Round workholding solutions

(Dylan) #1

Hey all, I’m looking for some good round workholding solutions. I’ve got some projects that will require some 2-sided machining of cylindrical stock and I’m brainstorming ways to center different size round stock on the machine repeatedly and use the Nomads center location as my zeroing point for X & Y.

After looking around it doesn’t look like there’s already a vise/chuck for this specifically, although maybe i’m not searching for the right keywords. I’m thinking of something like a lathe chuck that can be precisely mounted in the center of the nomad. Something like this but smaller and low profile enough to not take up the entire working area:

I’ll post what I can find here. Let me know if anyone else has found any alternative solutions.

(Phil Gorsuch) #2

I think you got the sticking point - low profile. Not sure what your accuracy requirements are, but a set of small V blocks in a low profile vice perhaps?

(Dylan) #3

Ya something like that could work. I ordered a super cheap mini lathe chuck to experiment with. We’ll see how it goes


A little more information about what the size of the stock, orientation, and so on, would help.

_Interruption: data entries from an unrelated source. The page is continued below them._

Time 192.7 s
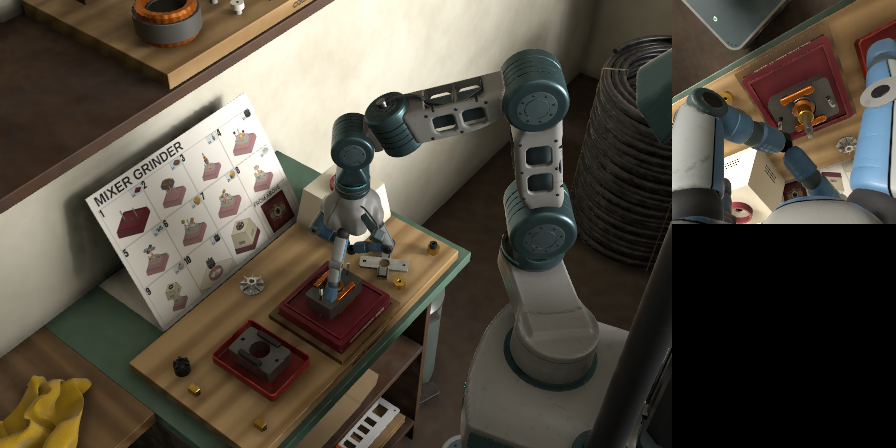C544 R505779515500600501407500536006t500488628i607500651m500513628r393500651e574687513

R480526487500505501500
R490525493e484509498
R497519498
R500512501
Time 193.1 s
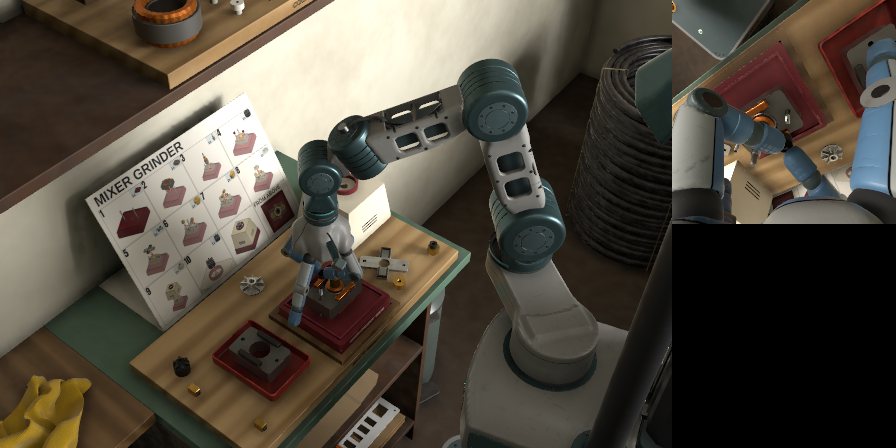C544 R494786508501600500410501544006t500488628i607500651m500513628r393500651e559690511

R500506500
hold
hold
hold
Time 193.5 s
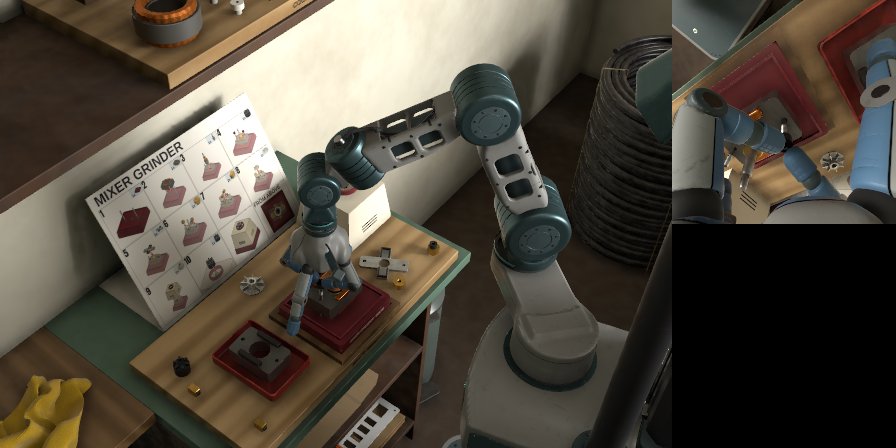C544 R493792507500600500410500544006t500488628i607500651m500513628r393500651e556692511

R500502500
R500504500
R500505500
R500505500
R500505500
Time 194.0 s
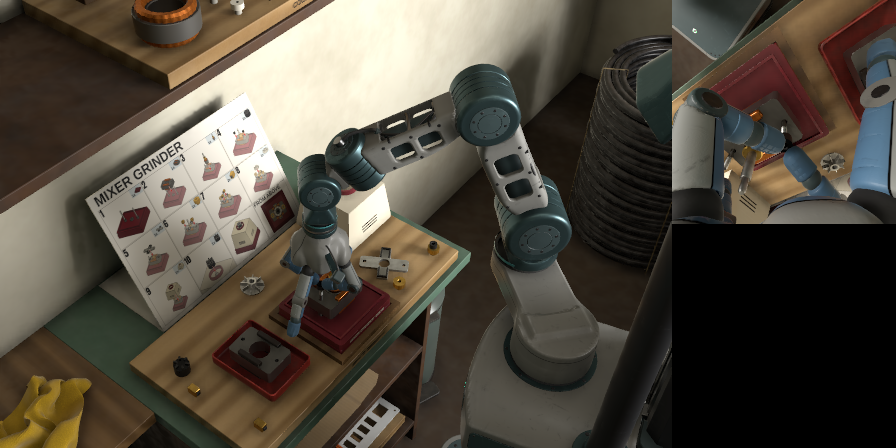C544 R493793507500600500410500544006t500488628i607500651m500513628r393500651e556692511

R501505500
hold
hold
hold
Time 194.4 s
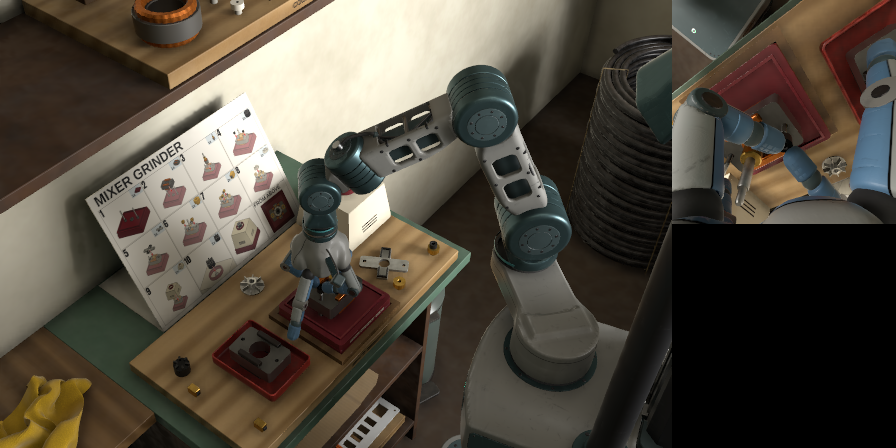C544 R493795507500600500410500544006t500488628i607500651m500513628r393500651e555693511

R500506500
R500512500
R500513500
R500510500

For example, if the stock is a disk 150mm in diameter and 30mm thick, the options will be different than if it is a 5mmdia rod 20mm long being mounted axis vertically, or a 10mm dia, 100mm long rod mounted axis horizontally.

Also, the final product matters, as if there are features being machined in (or than can be machined in and further machined later) that can be used for position and alignment, that is much easier than if the stock needs to be located as a featureless, mathematical cylinder.

(Alan Nicholson) #5

I wonder if a made up set of Cole Jaws would work. You would have to work out how to attach it to the baseplate but they are a lot lower profile than a normal lathe chuck.

Another alternative would be a Longworth Chuck which you could make on the Shapeoko

Google is your friend for more info and there are plenty of DIY instructions out there

(Anthony Waltz) #6

Finally get to put my BFA in Ceramics to good use…

Look up the Giffin Grip. It’s a tool that is used to center leather hard pottery on the wheel for trimming, using the same principle as the Longworth chuck mentioned in the last replay. The product itself is way too big for a Nomad, but as you can see in this exploded parts diagram, it’s a fairly simple mechanism that could be designed & scaled down in CAD and machined with a Nomad. But, it’s very low profile and you can make the sliders whatever size or shape that fits your stock best. The Giffin Grip, as is, was not made with very tight tolerances as it was designed for a dusty, crusty working environment, but you can make your as tight as you want. Also, the Giffin Grip relies on friction and rotational inertia to stay closed. You will obviously need to have a sturdier locking mechanism than that.

(Dylan) #7

This will generally be used with cylindrical stock around 2 inched wide or less. The heights will vary, but the tricky part will be gettin precise re-alignment with double-sided machining.

(Dylan) #8

That giffin grip looks bizarre! Never seen one of those. Definitely worth looking into though. I imagine a super slim version out of metal with some tight tolerances could be fairly precise.


(presuming that you are planning to hold the material axis vertical)

The giffin grip is pretty much a soft grip, lowish precision three jaw scroll chuck. A neat implementation.

Any three scroll chuck is going to be ok, but not great, at precise centering, and you still need to address angular alignment unless the pieces are rotationally symmetric.

The workholding here has so many options, many of which depend on the particular geometry, that it is tough to give a simple answer.

For repetative, or nearly so, work, I would make a fixture to hold the part that can be mounted to the wasteboard or to the vise alignment holes in the bedplate. Dowel pins or shoulder screws for alignment will get you within 0.01 or 0.02mm on each position. The key things is machine it on the nomad in position.

Two hard points and a screw will provide location for the part. If the work needs to flip instead of the fixture, if the fixture is machined in place alignment should be fine.

If the work has holes that can be used for alignment, that is a real good way to go. Hole in the wasteboard and a dowel pin for alignment. Again, the position will be precisely known, as it will be positioned by the machine itself.

If there is no easy way to hold the work after flip, machine a pocket (a negative of the top of the work) to seat it into for the bottom side machining. Again, this gives precise positioning with reasonable ease.

You can mount jaws to the wasteboard or bedplate several ways. Mount two bars to the bed with a small gap between them at the center of the bed. Machine the profile of the work to span them, loosen one to mount the work. If the profile is machined into the bars a little bit small, when the bars are tightened down, they will grip the work.

(mikep) #10

Have you thought about a small set of v-blocks? These are 1", I’ve seen others. A little flat filed on the end of the stock makes for a decent flip reference with square.